WIPO SCCR 17: KEI statement on copyright limitations and exceptions

These are the notes I used for my oral presentation today at the WIPO SCCR 17 discussion on copyright limitations and exceptions. Jamie

KEI supports the proposal by Brazil, Chile, Nicaragua and Uruguay for a SCCR work program on L&E, including information gathering, analysis and norm setting.

KEI supports the proposal for a survey on L&E.

In terms of studies, KEI agrees with CI that WIPO should undertake studies related to distance education and innovative services to complete the other WIPO studies.

We agree with EFF, CI and the library NGOs (PK had not spoken yet) that the needs of the visually impaired and reading disabled populations should be given priority.

We offer some push back on the suggestion that voluntary actions alone can solve the problems of reading disabled populations.

At present, under the current system, people who are blind or visually impaired have access to a tiny fraction of copyrighted works. I have access to everything, and they have access to very little.

Bookshare is a leading U.S. non-profit publisher of works that are accessible to the reading disabled. They have approximately 41,000 titles, including 2 thousand that under voluntary licenses, 4 thousand works that are in the public domain, and 35,000 that are published under limitations and exceptions. Let me repeat that, 2 thousand titles under voluntary licenses, and 35 thousand under limitations and exceptions. Bookshare aggressively seeks voluntary licenses, in part because it can then export works to other countries. The 35,000 works made accessible under copyright limitations and exceptions cannot be exported to other countries. They cannot be exported to a blind person in Canada. They cannot be exported to a blind person in England. They cannot be exported to a blind person in Kenya or India.

Technology is improving, but it costs money for third parties to make works accessible to visually impaired persons. There are large potential economies of scale in distributing digital works in more than one country. The World Blind Union is asking WIPO to address this issue.

The WBU wants to have sufficient harmonization and the right to export and import works so that works made accessible anywhere can be made available to visually impaired persons anywhere. If WIPO does not act, visually impaired persons will continue to have access to very few works.

If France has a copy of a copyrighted work that is accessible to visually impaired persons, that work should be available to a visually impaired person in Belgium. Or French speaking Canada. Or Senegal, or Algeria. The work should be available to my mother-in-law, living in my home the United States, who is French, and toward the end of her life, became blind.

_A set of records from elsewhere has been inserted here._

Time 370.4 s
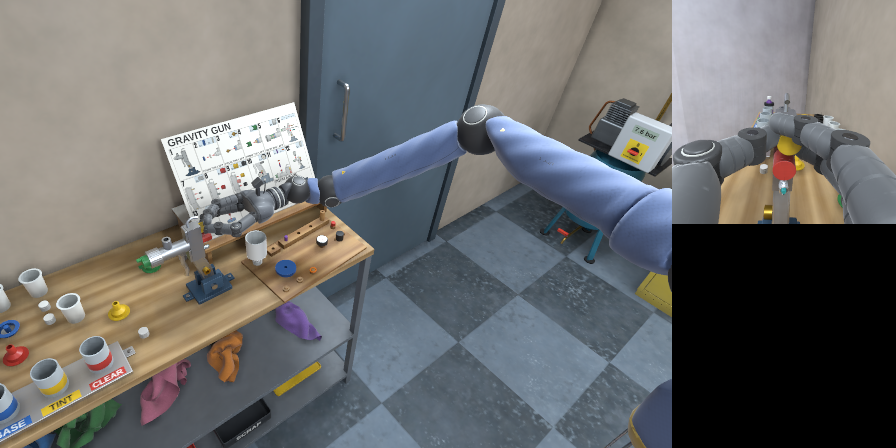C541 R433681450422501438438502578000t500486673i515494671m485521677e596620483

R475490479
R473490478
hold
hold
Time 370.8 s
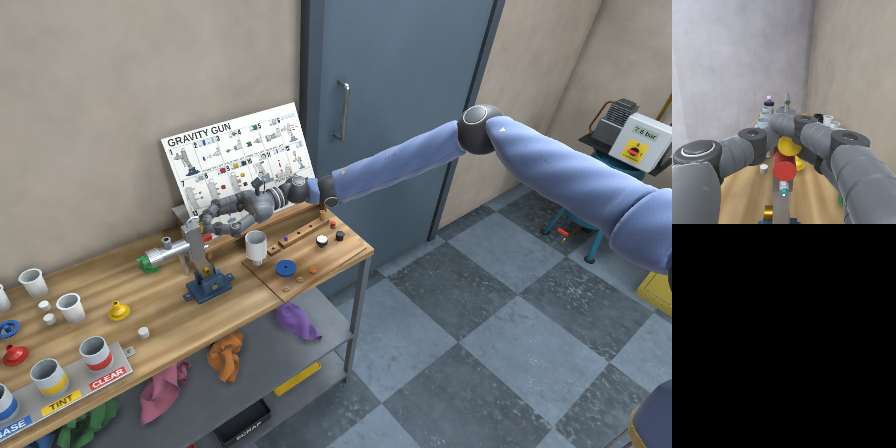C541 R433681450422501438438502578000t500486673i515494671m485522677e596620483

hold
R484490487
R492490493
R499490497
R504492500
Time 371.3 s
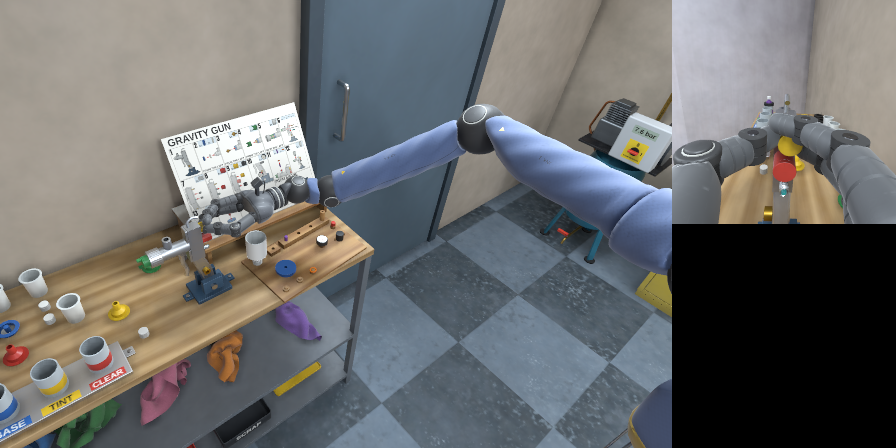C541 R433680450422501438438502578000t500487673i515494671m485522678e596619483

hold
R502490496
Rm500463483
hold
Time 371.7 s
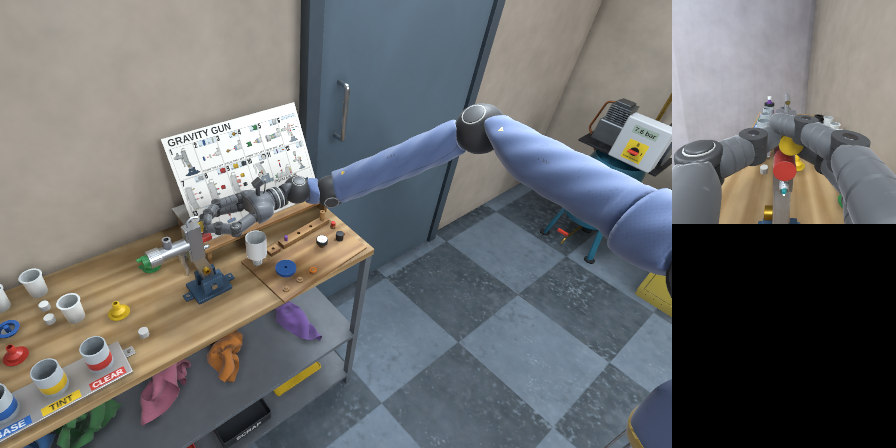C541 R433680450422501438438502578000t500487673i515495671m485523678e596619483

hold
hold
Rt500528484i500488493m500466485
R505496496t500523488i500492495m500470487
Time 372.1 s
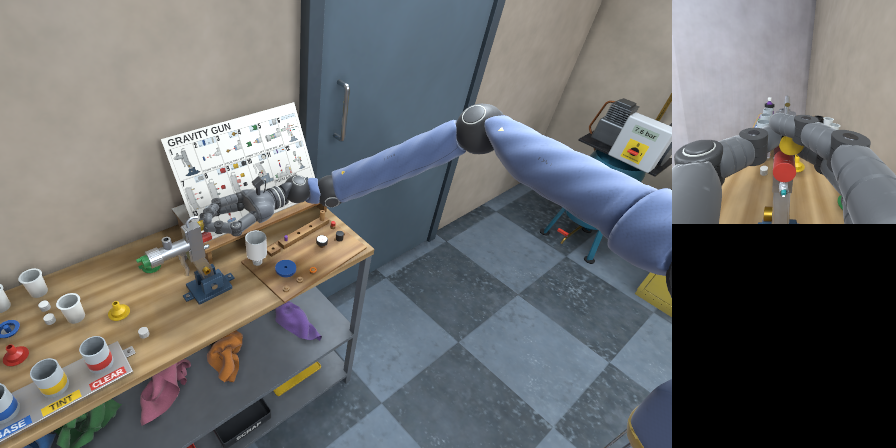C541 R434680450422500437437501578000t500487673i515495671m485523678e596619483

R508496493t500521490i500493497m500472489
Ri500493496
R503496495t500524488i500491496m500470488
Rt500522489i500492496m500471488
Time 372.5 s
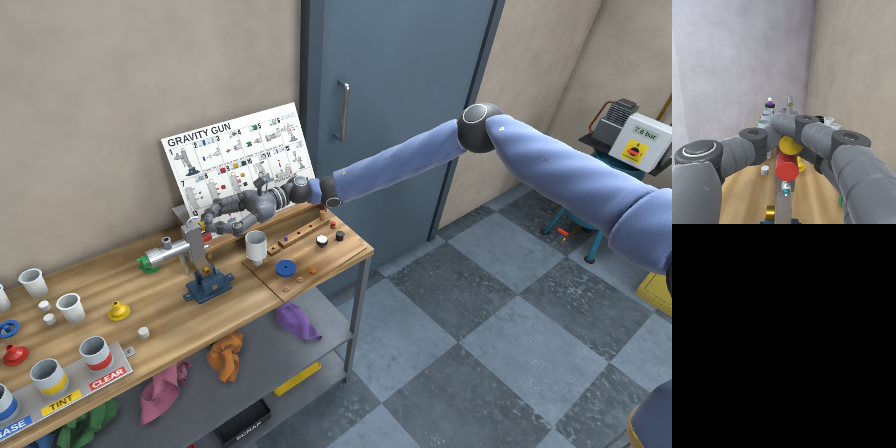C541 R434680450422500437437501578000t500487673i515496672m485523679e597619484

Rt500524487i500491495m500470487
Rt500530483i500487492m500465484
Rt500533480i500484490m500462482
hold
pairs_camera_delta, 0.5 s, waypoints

Today visually impaired persons, like others, migrate. And they work. People who want access to works in their home language, and people everywhere may need to read works in different languages. People living Japan, China, Germany, Mexico or Thailand may want to read a work in English, even though English is not the dominant domestic language. People who are blind or visually impaired are not different. If they are to contribute to society, they have to access to the same works that we do. The WIPO SCCR should consider at its next meeting the proposal for a WIPO Treaty for Blind, Visually Impaired and Other Disabled Persons. Thank you.